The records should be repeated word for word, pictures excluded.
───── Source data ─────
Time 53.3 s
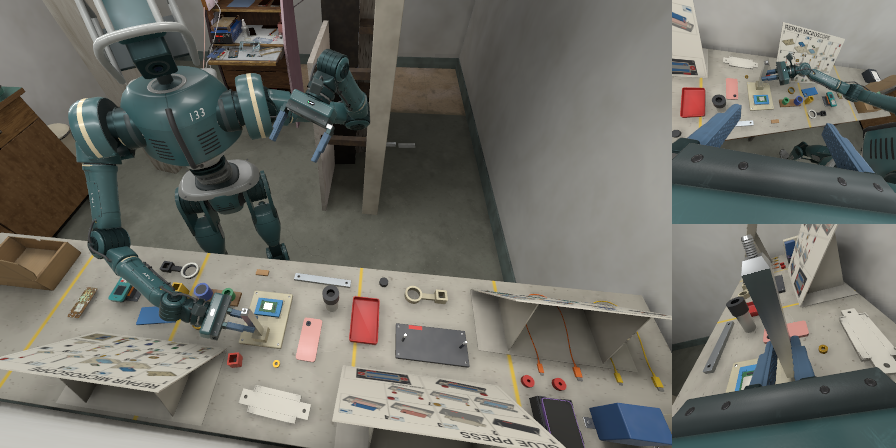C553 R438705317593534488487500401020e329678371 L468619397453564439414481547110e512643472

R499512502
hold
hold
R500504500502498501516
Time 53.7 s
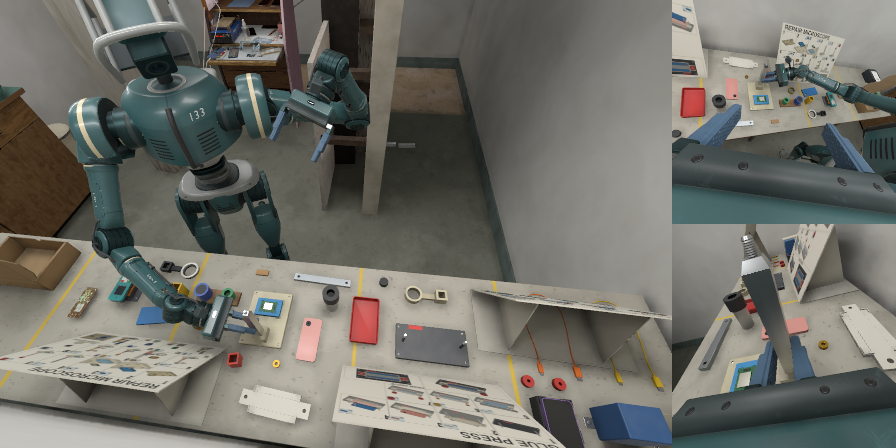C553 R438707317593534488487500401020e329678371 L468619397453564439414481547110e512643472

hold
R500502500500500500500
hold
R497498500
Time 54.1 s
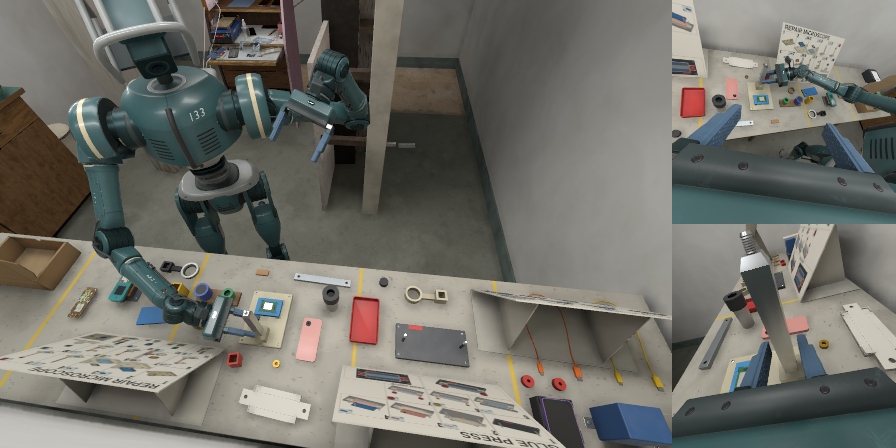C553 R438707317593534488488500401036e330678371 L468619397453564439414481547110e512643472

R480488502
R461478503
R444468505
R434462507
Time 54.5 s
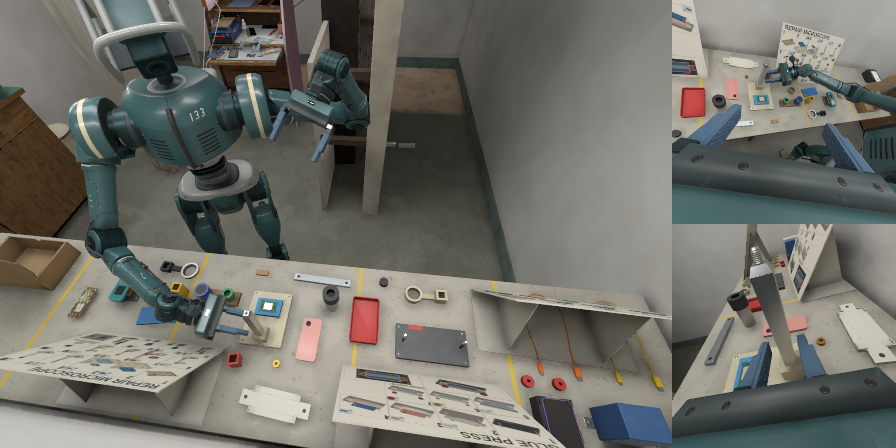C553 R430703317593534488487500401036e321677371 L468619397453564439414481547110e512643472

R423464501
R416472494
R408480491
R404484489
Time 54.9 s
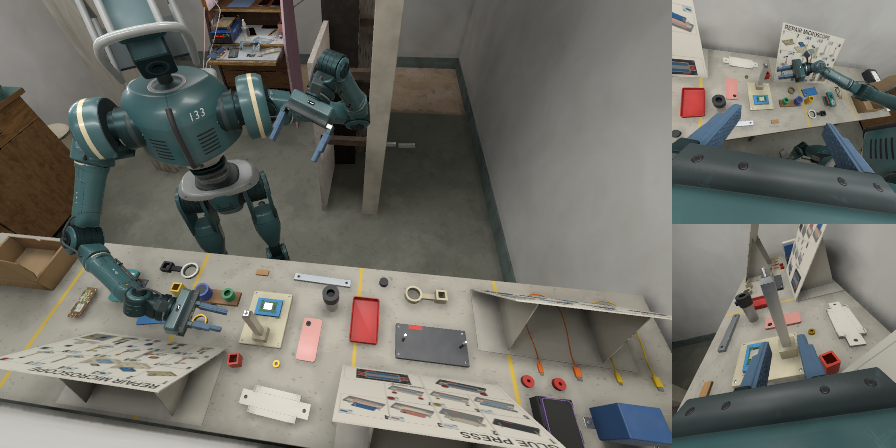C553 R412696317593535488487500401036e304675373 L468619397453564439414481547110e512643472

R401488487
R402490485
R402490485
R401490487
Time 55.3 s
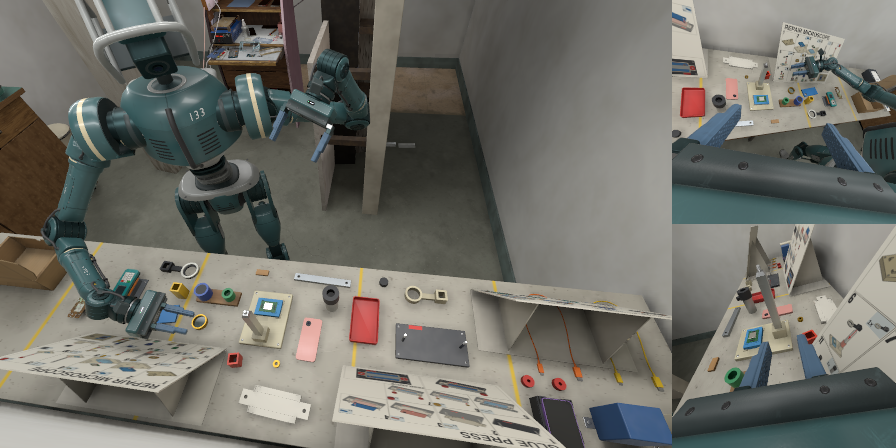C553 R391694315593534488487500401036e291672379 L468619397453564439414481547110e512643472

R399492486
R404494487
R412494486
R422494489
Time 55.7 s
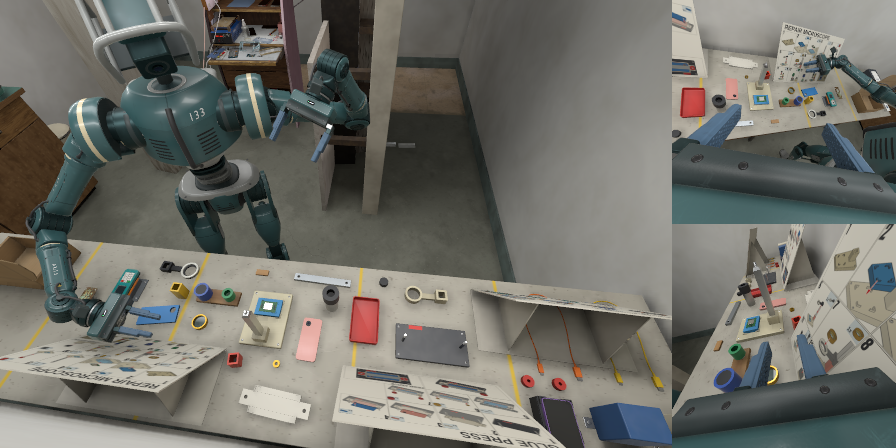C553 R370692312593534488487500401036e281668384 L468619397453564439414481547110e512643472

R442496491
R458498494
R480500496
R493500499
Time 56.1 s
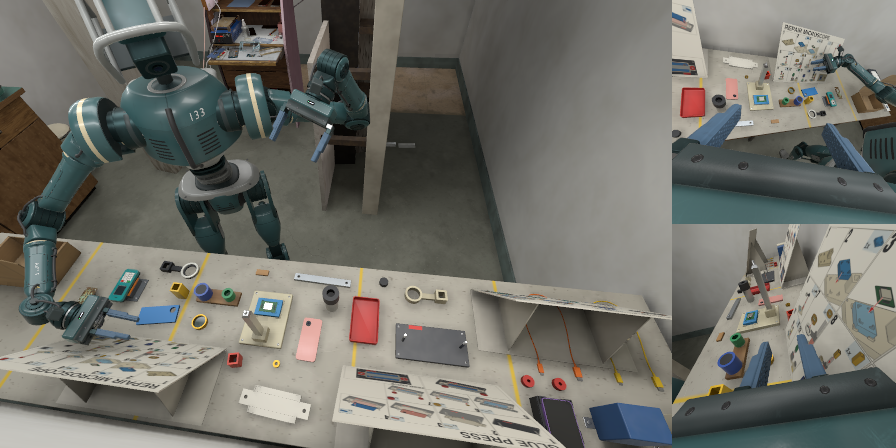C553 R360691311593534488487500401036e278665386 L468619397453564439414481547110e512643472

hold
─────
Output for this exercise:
Time 53.3 s
C553 R438705317593534488487500401020e329678371 L468619397453564439414481547110e512643472

R499512502
hold
hold
R500504500502498501516
Time 53.7 s
C553 R438707317593534488487500401020e329678371 L468619397453564439414481547110e512643472

hold
R500502500500500500500
hold
R497498500
Time 54.1 s
C553 R438707317593534488488500401036e330678371 L468619397453564439414481547110e512643472

R480488502
R461478503
R444468505
R434462507
Time 54.5 s
C553 R430703317593534488487500401036e321677371 L468619397453564439414481547110e512643472

R423464501
R416472494
R408480491
R404484489
Time 54.9 s
C553 R412696317593535488487500401036e304675373 L468619397453564439414481547110e512643472

R401488487
R402490485
R402490485
R401490487
Time 55.3 s
C553 R391694315593534488487500401036e291672379 L468619397453564439414481547110e512643472

R399492486
R404494487
R412494486
R422494489
Time 55.7 s
C553 R370692312593534488487500401036e281668384 L468619397453564439414481547110e512643472

R442496491
R458498494
R480500496
R493500499
Time 56.1 s
C553 R360691311593534488487500401036e278665386 L468619397453564439414481547110e512643472

hold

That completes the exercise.